Still need more help and I spoke gibberish, then go ahead and watch the video below:

            (https://www.youtube.com/watch?v=XA0fZh8cXV8)

References:

(http://www.coolmath.com/algebra/15-functions/images/08-functions-01.gif)

(http://0.tqn.com/d/create/1/0/9/p/C/-/slopeformula.jpg)

(https://www.youtube.com/watch?v=XA0fZh8cXV8)

BQ #6: Unit U

1. What is continuity? What is discontinuity?

Continuity basically means that the graph will be predictable, it will have NO breaks, NO jumps, and NO holes, it can be drawn without lifting your pencil, and lastly, the value (actual height) and the limit (intended height) will be the same. In other words what this means is that the graph will go where you think it will go and nothing will be there to interrupt the graph, so no holes, jumps, etc. For example, the picture below.

                                                     (http://www.conservapedia.com/images/2/2f/Br-cont-function.png)

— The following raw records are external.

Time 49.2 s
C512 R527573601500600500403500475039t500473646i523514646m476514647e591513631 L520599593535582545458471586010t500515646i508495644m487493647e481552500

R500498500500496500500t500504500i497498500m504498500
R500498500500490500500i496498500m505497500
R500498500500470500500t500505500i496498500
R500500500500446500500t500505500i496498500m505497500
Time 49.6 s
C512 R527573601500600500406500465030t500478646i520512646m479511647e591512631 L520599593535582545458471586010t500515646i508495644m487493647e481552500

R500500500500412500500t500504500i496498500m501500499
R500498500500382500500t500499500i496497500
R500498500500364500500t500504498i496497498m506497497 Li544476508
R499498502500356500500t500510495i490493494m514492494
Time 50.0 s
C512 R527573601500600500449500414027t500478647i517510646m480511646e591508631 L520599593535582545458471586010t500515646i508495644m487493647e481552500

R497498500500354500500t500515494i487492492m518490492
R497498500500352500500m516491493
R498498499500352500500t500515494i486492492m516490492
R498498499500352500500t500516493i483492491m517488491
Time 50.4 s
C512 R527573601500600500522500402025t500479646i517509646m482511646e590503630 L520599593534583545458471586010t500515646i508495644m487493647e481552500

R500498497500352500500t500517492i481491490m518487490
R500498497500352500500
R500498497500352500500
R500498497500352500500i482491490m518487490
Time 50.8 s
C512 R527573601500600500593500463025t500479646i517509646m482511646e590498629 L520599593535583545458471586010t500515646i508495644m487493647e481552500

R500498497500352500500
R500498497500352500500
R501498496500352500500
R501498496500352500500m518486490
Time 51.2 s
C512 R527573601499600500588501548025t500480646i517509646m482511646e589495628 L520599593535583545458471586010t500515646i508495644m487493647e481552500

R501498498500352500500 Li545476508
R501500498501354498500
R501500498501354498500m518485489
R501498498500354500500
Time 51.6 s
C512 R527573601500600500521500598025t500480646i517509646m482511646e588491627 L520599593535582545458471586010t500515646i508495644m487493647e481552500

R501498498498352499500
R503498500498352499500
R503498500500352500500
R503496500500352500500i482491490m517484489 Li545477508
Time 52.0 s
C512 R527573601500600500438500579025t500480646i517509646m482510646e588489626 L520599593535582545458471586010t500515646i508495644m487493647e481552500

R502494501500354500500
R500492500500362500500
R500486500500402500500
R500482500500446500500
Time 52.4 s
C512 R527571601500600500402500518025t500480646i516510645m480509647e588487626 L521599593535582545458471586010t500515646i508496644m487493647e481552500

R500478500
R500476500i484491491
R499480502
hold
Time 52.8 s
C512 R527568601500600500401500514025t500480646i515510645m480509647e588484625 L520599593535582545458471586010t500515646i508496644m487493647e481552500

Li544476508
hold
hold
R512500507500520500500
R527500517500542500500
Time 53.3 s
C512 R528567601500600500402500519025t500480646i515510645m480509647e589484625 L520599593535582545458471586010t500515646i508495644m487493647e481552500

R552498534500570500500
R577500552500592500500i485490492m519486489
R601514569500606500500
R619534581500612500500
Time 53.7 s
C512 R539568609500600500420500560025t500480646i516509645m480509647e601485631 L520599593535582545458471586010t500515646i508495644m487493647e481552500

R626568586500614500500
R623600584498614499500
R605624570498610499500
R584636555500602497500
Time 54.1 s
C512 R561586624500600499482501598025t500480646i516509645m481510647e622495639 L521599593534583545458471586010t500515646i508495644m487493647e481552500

Okay, so now what about a discontinuity? Well a discontinuity will have to be where a function is NOT continuous meaning that it will have breaks, jumps, holes, it will not be predictable, and the limit and the value of the graph will not be the same and equal to each other. We are aware that there are two types of families for the functions that would be removable and non-removable. There is only one removable function and that is the point (hole) discontinuity. The point discontinuity is the only on that has limit as well while the three that we non-removable do not have a limit, or said properly, the limit does not exist at the non-removable discontinuities. These non-removable are jump discontinuity, oscillating behavior, and infinite behavior. Now, the reason that the limit does not exist is due to the fact that in a jump there is a different left and right and the do not meet, in oscillating behavior,...well that thing is just going up and down and it is just confused, and lastly, the infinite behavior means that there is a vertical asymptote which leads to unbounded behavior and also, infinity is not a real number to be dealing with.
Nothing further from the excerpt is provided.